Schwann cells have been implicated in cancer progression, but their functions in the tumor microenvironment are unclear. We demonstrate that Schwann cells in the skin adjacent to melanomas are reprogrammed to repair-like Schwann cells which impede anti-tumor T-cell activity by upregulating the production of immunosuppressive eicosanoids.

Disclosure statement

No potential conflict of interest was reported by the authors.
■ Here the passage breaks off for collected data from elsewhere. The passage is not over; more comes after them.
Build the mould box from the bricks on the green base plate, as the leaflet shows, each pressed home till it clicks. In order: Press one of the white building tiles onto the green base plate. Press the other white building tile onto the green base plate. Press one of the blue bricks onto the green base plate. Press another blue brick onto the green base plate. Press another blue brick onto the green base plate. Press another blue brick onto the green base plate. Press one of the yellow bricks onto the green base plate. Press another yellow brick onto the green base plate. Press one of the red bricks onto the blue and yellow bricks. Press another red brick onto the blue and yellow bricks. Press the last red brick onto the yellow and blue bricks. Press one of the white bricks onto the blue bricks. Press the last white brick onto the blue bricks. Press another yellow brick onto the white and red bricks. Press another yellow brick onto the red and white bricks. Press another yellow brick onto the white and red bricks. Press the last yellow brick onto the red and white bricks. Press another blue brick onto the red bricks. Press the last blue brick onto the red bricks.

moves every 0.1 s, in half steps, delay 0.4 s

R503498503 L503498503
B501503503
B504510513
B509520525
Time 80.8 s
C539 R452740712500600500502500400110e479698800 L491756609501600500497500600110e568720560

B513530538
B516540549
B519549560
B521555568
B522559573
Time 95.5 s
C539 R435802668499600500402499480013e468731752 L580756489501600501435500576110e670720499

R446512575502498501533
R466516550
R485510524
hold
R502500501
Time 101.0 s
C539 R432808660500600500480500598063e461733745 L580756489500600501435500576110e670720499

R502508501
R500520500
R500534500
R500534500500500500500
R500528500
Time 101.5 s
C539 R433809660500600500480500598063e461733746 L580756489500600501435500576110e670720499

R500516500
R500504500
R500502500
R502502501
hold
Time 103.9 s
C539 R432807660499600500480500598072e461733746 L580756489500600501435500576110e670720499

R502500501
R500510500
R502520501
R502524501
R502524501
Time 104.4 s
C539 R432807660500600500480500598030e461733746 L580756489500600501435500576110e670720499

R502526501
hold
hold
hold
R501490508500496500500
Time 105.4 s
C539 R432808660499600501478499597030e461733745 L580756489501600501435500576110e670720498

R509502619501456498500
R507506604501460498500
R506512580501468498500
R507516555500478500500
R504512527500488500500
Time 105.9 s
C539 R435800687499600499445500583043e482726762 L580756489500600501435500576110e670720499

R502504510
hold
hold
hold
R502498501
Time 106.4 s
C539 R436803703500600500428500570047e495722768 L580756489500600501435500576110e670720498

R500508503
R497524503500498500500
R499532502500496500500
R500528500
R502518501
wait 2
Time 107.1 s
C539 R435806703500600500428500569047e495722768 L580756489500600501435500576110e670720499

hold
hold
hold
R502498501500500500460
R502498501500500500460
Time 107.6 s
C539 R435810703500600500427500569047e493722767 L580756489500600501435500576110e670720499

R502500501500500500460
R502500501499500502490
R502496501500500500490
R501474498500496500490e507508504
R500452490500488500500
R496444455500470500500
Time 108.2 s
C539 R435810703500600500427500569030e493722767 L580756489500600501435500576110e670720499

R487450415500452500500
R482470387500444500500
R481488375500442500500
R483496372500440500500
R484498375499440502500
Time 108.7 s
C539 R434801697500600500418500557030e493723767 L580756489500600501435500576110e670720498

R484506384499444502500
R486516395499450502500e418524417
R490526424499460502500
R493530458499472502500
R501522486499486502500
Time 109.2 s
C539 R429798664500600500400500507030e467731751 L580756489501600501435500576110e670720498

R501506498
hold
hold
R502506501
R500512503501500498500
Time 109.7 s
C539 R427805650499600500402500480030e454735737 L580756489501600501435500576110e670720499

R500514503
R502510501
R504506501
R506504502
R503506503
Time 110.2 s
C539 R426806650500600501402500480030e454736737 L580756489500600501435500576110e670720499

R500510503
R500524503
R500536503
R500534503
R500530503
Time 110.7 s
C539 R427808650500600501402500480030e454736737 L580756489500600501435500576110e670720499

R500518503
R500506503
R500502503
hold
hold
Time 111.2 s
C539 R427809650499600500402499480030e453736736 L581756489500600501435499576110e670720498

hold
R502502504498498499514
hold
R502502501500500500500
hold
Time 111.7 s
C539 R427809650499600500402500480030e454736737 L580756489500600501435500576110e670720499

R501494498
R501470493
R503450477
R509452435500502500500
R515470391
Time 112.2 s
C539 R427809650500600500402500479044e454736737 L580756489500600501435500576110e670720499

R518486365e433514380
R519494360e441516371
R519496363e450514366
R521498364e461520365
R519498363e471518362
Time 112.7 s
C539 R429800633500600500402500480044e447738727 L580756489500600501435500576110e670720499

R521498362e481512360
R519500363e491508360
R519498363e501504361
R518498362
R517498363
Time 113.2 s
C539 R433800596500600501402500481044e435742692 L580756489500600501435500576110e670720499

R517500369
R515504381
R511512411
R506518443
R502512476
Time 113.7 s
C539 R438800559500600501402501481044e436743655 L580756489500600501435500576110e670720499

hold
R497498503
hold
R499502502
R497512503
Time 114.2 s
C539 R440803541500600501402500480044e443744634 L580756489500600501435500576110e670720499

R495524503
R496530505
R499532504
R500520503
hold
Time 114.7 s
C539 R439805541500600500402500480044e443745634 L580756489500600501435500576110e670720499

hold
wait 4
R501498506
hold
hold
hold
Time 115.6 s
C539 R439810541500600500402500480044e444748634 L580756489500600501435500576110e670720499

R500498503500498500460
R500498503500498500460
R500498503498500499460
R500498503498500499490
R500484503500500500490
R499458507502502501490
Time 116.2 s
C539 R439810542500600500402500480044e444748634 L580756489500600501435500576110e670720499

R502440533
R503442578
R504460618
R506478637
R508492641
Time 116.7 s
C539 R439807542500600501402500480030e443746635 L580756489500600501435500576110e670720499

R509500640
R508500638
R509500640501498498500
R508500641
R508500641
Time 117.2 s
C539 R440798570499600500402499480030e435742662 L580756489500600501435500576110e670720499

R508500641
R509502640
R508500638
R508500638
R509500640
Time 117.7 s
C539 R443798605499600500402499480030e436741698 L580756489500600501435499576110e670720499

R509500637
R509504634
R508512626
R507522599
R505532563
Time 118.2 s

Data availability statement

The RNA sequencing data discussed in this publication have been deposited in NCBI's Gene Expression Omnibus and are accessible through GEO Series accession number GSE208150 (https://www.ncbi.nlm.nih.gov/geo/query/acc.cgi?acc=GSE208150).

Supplementary material

Supplemental data for this article can be accessed online at https://doi.org/10.1080/2162402X.2023.2192098

Additional information

Funding

This project was supported by the Research Scholar Grant, RSG-19-088-01-CSM, from the American Cancer Society (YLB), by awards R01CA266529 (YLB) and R01CA165065 (VEK), and by the Hillman Fellows for Innovative Cancer Research Program funded by the Henry L. Hillman Foundation (YLB). This project utilized the University of Pittsburgh Imaging Core that is supported in part by award P01HL114453, and the Hillman Cancer Genomics Facility and Bioinformatics Services, supported in part by award P30CA047904.